Parola di... Michelangelo Antonioni

Perché Londra?

"Non intendo girare a Londra per mostrare quel che è la città oggi", dichiarò Antonioni durante le riprese di "Blow-up". "Ritengo che la storia, valida in senso assoluto, cioè dovunque, assume nel mondo della Londra di oggi un sapore e un respiro di assai più intensa carica".

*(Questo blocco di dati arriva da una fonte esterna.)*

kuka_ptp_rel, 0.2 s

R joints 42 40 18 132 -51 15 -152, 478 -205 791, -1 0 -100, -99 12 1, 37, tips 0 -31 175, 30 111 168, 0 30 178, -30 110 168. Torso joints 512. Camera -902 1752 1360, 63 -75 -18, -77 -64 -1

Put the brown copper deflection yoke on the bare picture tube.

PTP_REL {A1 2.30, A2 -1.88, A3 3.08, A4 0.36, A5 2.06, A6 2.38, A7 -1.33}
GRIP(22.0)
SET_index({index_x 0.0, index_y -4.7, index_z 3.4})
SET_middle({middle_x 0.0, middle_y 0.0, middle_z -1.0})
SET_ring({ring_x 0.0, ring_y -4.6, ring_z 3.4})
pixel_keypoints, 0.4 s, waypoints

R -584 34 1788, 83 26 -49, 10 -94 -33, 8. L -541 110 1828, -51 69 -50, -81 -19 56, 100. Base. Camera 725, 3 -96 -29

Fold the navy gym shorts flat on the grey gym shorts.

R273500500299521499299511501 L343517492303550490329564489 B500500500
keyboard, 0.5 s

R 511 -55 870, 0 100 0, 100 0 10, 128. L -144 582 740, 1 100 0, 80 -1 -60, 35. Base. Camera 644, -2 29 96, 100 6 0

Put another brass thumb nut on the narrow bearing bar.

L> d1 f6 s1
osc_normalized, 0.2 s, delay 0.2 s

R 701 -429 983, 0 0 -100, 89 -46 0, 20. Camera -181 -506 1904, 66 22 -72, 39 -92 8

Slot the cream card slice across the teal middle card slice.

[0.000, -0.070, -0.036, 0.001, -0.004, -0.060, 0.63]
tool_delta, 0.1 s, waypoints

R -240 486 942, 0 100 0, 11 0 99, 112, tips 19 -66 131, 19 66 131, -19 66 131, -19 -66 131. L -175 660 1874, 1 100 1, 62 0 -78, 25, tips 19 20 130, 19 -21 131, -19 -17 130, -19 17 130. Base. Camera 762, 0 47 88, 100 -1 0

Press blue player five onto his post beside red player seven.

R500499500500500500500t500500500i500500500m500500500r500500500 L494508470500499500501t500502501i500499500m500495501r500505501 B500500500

L'uomo con la macchina fotografica

"Arrivo a dire: la crisi del personaggio del film è stata un po' anche la mia, so di essere diverso da prima, proprio nel modo di stare di fronte alla realtà. Nei miei precedenti film, avevo tentato di esaminare le relazioni tra gli individui, le loro relazioni amorose, la fragilità dei loro sentimenti e così via. Ma in questo film, la relazione è tra un singolo individuo e la realtà, le cose che lo circondano. Non ci sono storie d'amore in questo film. L'esperienza del protagonista riguarda la sua relazione col mondo, con le cose che si trova di fronte".

Il massimo di obiettività (la riproduzione fotografica del reale) coincide con l'indecifrabilità. "Noi sappiamo che sotto l'immagine rivelata ce n'è un'altra più fedele alla realtà, e sotto quest'altra un'altra ancora, e di nuovo un'altra sotto quest'ultima. Fino alla vera immagine di quella realtà, assoluta, misteriosa, che nessuno vedrà mai. O forse fino alla scomposizione di qualsiasi immagine, di qualsiasi realtà. il cinema astratto avrebbe dunque una sua ragione di essere", ha scritto Antonioni nella sua prefazione ai "Sei film". Scavare nell'immagine per trovare altre immagini, e dietro ogni immagine, ancora un'altra. Fino a perdere ogni figura, come negli ingrandimenti successivi che il fotografo sviluppa, fino a mostrare soltanto, ingranditi, giganteschi, i granelli dell'emulsione della pellicola, il caleidoscopio delle cellule di bianco e di nero: la "grana del reale". Forse è da questo film, che Barthes molto amava, che è nato il titolo dell'ultima raccolta dei saggi del critico francese.